According to user reports, the full list of affected websites and services includes, but it’s not limited to, Amazon, Twitch, Amazon Web Services, Steam, Coinbase, Telegram, Discord, DoorDash, Gitlab, and more.
Outage affected Cloudflare’s busiest locations
The company began investigating this incident at approximately 06:34 AM UTC after reports of connectivity to Cloudflare’s network being disrupted began coming in from customers and users worldwide.
“Customers attempting to reach Cloudflare sites in impacted regions will observe 500 errors. The incident impacts all data plane services in our network,” Cloudflare said.
While there are no details regarding what caused the outage in the incident report published on Cloudflare’s system status website, the company shared more info on the June 21 outage on the official blog.
“This outage was caused by a change that was part of a long-running project to increase resilience in our busiest locations,” the Cloudflare team added.
“A change to the network configuration in those locations caused an outage which started at 06:27 UTC. At 06:58 UTC the first data center was brought back online and by 07:42 UTC all data centers were online and working correctly.
“Depending on your location in the world you may have been unable to access websites and services that rely on Cloudflare. In other locations, Cloudflare continued to operate normally.”
Although the affected locations represent only 4% of Cloudflare’s entire network, their outage impacted roughly 50% of all HTTP requests handled by Cloudflare globally.
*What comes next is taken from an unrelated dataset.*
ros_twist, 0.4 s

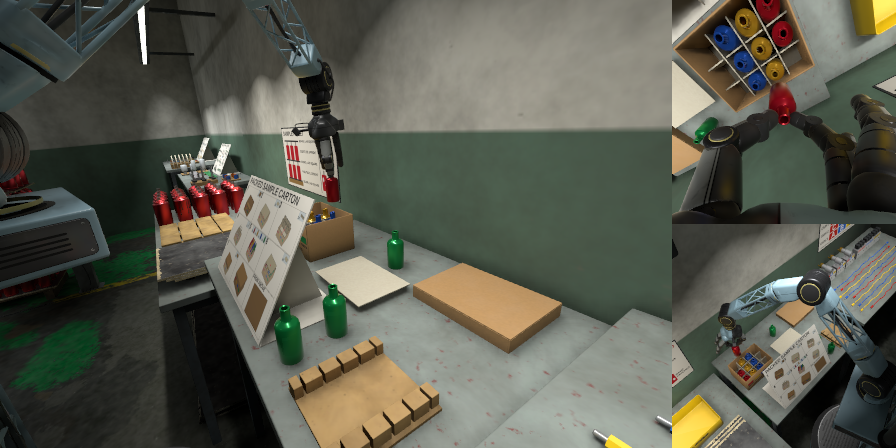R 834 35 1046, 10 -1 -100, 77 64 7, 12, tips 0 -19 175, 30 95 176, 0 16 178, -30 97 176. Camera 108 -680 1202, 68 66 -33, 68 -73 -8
The change that led to today’s outage was part of a larger project that would convert data centers in Cloudlfare’s busiest locations to more resilient and flexible architecture, known internally as Multi-Colo PoP (MCP).
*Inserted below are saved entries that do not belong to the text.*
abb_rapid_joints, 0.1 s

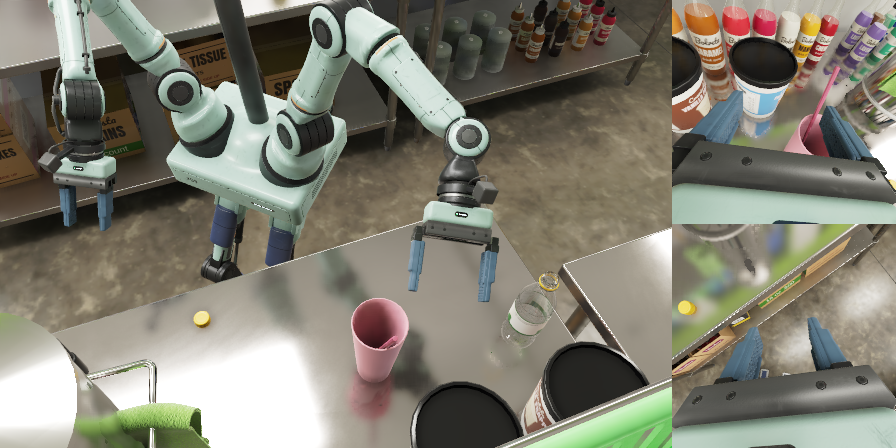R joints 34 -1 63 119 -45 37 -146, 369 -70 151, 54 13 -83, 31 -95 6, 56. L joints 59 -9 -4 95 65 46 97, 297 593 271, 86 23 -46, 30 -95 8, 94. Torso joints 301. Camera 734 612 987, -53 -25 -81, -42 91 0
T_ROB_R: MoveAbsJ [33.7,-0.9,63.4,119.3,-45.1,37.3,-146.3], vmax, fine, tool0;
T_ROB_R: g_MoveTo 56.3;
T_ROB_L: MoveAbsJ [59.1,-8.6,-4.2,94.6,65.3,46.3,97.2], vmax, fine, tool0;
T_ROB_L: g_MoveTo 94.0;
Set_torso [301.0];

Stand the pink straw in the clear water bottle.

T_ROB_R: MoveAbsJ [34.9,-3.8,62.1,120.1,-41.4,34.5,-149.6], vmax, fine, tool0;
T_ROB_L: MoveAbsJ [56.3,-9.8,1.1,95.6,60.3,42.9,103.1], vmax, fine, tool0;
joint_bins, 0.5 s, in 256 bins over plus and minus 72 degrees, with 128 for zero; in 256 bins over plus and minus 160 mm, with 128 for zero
The list of affected data centers in today’s incident includes Amsterdam, Atlanta, Ashburn, Chicago, Frankfurt, London, Los Angeles, Madrid, Manchester, Miami, Milan, Mumbai, Newark, Osaka, São Paulo, San Jose, Singapore, Sydney, and Tokyo.
3:56 UTC: We deploy the change to our first location. None of our locations are impacted by the change, as these are using our older architecture.
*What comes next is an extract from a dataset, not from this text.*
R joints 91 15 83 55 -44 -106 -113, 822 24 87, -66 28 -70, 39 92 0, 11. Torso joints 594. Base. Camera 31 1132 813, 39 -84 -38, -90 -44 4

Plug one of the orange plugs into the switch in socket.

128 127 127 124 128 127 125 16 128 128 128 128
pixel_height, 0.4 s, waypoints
06:17: The change is deployed to our busiest locations, but not the locations with the MCP architecture.
06:27: The rollout reached the MCP-enabled locations, and the change is deployed to our spines. This is when the incident started, as this swiftly took these 19 locations offline.
06:32: Internal Cloudflare incident declared.
06:51: First change made on a router to verify the root cause.
06:58: Root cause found and understood. Work begins to revert the problematic change.
07:42: The last of the reverts has been completed. This was delayed as network engineers walked over each other’s changes, reverting the previous reverts, causing the problem to re-appear sporadically.